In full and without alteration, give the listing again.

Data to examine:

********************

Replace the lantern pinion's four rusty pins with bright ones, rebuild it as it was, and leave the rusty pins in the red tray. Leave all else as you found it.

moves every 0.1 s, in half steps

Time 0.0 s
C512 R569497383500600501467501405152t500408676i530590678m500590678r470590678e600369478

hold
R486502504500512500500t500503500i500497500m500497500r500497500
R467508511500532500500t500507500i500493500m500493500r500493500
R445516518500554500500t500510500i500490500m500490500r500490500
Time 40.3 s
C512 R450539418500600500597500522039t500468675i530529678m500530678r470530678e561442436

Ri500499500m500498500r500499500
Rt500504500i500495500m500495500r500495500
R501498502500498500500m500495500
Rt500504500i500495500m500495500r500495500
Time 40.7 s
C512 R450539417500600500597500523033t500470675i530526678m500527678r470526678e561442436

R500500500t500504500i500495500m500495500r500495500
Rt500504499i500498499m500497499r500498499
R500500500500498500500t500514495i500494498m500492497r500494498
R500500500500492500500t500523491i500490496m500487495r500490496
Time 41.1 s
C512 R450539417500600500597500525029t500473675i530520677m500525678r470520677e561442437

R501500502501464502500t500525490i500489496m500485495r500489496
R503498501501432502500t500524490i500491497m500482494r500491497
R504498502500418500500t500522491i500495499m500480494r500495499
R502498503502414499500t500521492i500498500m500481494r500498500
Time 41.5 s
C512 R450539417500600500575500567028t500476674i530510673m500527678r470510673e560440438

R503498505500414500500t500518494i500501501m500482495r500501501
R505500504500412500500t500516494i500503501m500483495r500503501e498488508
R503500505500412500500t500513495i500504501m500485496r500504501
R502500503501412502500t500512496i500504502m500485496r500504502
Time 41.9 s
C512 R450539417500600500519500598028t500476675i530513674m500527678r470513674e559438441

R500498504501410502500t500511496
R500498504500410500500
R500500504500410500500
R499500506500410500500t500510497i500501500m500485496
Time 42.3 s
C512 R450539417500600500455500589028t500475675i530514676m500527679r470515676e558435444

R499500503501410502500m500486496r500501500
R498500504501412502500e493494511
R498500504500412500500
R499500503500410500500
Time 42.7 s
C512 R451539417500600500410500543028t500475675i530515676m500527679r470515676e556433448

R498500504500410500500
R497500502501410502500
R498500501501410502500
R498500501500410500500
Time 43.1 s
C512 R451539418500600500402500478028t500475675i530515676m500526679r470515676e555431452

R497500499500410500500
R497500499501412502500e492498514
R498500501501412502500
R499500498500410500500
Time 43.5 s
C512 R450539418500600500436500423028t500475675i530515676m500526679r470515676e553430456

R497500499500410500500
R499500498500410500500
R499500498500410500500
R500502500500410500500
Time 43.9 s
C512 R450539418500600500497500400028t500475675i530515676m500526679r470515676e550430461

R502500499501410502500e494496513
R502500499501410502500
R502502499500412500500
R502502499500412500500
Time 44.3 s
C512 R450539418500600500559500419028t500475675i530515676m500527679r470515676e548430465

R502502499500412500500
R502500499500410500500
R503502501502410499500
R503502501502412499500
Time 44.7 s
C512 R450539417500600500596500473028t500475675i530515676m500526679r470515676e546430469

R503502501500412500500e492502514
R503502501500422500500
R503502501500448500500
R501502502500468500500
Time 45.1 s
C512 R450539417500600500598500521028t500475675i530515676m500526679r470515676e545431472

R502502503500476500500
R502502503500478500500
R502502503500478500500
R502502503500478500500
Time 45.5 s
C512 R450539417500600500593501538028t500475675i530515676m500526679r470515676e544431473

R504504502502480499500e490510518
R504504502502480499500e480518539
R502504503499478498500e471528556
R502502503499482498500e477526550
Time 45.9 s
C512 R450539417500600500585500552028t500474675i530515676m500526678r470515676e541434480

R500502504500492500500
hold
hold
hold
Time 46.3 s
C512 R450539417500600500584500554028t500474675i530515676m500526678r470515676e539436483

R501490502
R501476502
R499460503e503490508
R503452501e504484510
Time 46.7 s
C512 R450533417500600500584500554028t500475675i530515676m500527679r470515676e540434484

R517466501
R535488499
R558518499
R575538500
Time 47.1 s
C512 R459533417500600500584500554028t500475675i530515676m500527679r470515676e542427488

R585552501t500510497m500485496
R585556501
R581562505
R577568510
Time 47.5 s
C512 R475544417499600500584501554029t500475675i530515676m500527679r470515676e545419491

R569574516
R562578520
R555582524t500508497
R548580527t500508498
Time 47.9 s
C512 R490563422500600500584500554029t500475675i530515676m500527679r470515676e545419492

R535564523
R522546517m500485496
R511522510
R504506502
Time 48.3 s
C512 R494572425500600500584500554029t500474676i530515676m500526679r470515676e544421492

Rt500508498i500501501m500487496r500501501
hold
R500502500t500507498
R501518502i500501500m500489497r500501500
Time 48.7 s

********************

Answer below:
Replace the lantern pinion's four rusty pins with bright ones, rebuild it as it was, and leave the rusty pins in the red tray. Leave all else as you found it.

moves every 0.1 s, in half steps

Time 0.0 s
C512 R569497383500600501467501405152t500408676i530590678m500590678r470590678e600369478

hold
R486502504500512500500t500503500i500497500m500497500r500497500
R467508511500532500500t500507500i500493500m500493500r500493500
R445516518500554500500t500510500i500490500m500490500r500490500
Time 40.3 s
C512 R450539418500600500597500522039t500468675i530529678m500530678r470530678e561442436

Ri500499500m500498500r500499500
Rt500504500i500495500m500495500r500495500
R501498502500498500500m500495500
Rt500504500i500495500m500495500r500495500
Time 40.7 s
C512 R450539417500600500597500523033t500470675i530526678m500527678r470526678e561442436

R500500500t500504500i500495500m500495500r500495500
Rt500504499i500498499m500497499r500498499
R500500500500498500500t500514495i500494498m500492497r500494498
R500500500500492500500t500523491i500490496m500487495r500490496
Time 41.1 s
C512 R450539417500600500597500525029t500473675i530520677m500525678r470520677e561442437

R501500502501464502500t500525490i500489496m500485495r500489496
R503498501501432502500t500524490i500491497m500482494r500491497
R504498502500418500500t500522491i500495499m500480494r500495499
R502498503502414499500t500521492i500498500m500481494r500498500
Time 41.5 s
C512 R450539417500600500575500567028t500476674i530510673m500527678r470510673e560440438

R503498505500414500500t500518494i500501501m500482495r500501501
R505500504500412500500t500516494i500503501m500483495r500503501e498488508
R503500505500412500500t500513495i500504501m500485496r500504501
R502500503501412502500t500512496i500504502m500485496r500504502
Time 41.9 s
C512 R450539417500600500519500598028t500476675i530513674m500527678r470513674e559438441

R500498504501410502500t500511496
R500498504500410500500
R500500504500410500500
R499500506500410500500t500510497i500501500m500485496
Time 42.3 s
C512 R450539417500600500455500589028t500475675i530514676m500527679r470515676e558435444

R499500503501410502500m500486496r500501500
R498500504501412502500e493494511
R498500504500412500500
R499500503500410500500
Time 42.7 s
C512 R451539417500600500410500543028t500475675i530515676m500527679r470515676e556433448

R498500504500410500500
R497500502501410502500
R498500501501410502500
R498500501500410500500
Time 43.1 s
C512 R451539418500600500402500478028t500475675i530515676m500526679r470515676e555431452

R497500499500410500500
R497500499501412502500e492498514
R498500501501412502500
R499500498500410500500
Time 43.5 s
C512 R450539418500600500436500423028t500475675i530515676m500526679r470515676e553430456

R497500499500410500500
R499500498500410500500
R499500498500410500500
R500502500500410500500
Time 43.9 s
C512 R450539418500600500497500400028t500475675i530515676m500526679r470515676e550430461

R502500499501410502500e494496513
R502500499501410502500
R502502499500412500500
R502502499500412500500
Time 44.3 s
C512 R450539418500600500559500419028t500475675i530515676m500527679r470515676e548430465

R502502499500412500500
R502500499500410500500
R503502501502410499500
R503502501502412499500
Time 44.7 s
C512 R450539417500600500596500473028t500475675i530515676m500526679r470515676e546430469

R503502501500412500500e492502514
R503502501500422500500
R503502501500448500500
R501502502500468500500
Time 45.1 s
C512 R450539417500600500598500521028t500475675i530515676m500526679r470515676e545431472

R502502503500476500500
R502502503500478500500
R502502503500478500500
R502502503500478500500
Time 45.5 s
C512 R450539417500600500593501538028t500475675i530515676m500526679r470515676e544431473

R504504502502480499500e490510518
R504504502502480499500e480518539
R502504503499478498500e471528556
R502502503499482498500e477526550
Time 45.9 s
C512 R450539417500600500585500552028t500474675i530515676m500526678r470515676e541434480

R500502504500492500500
hold
hold
hold
Time 46.3 s
C512 R450539417500600500584500554028t500474675i530515676m500526678r470515676e539436483

R501490502
R501476502
R499460503e503490508
R503452501e504484510
Time 46.7 s
C512 R450533417500600500584500554028t500475675i530515676m500527679r470515676e540434484

R517466501
R535488499
R558518499
R575538500
Time 47.1 s
C512 R459533417500600500584500554028t500475675i530515676m500527679r470515676e542427488

R585552501t500510497m500485496
R585556501
R581562505
R577568510
Time 47.5 s
C512 R475544417499600500584501554029t500475675i530515676m500527679r470515676e545419491

R569574516
R562578520
R555582524t500508497
R548580527t500508498
Time 47.9 s
C512 R490563422500600500584500554029t500475675i530515676m500527679r470515676e545419492

R535564523
R522546517m500485496
R511522510
R504506502
Time 48.3 s
C512 R494572425500600500584500554029t500474676i530515676m500526679r470515676e544421492

Rt500508498i500501501m500487496r500501501
hold
R500502500t500507498
R501518502i500501500m500489497r500501500
Time 48.7 s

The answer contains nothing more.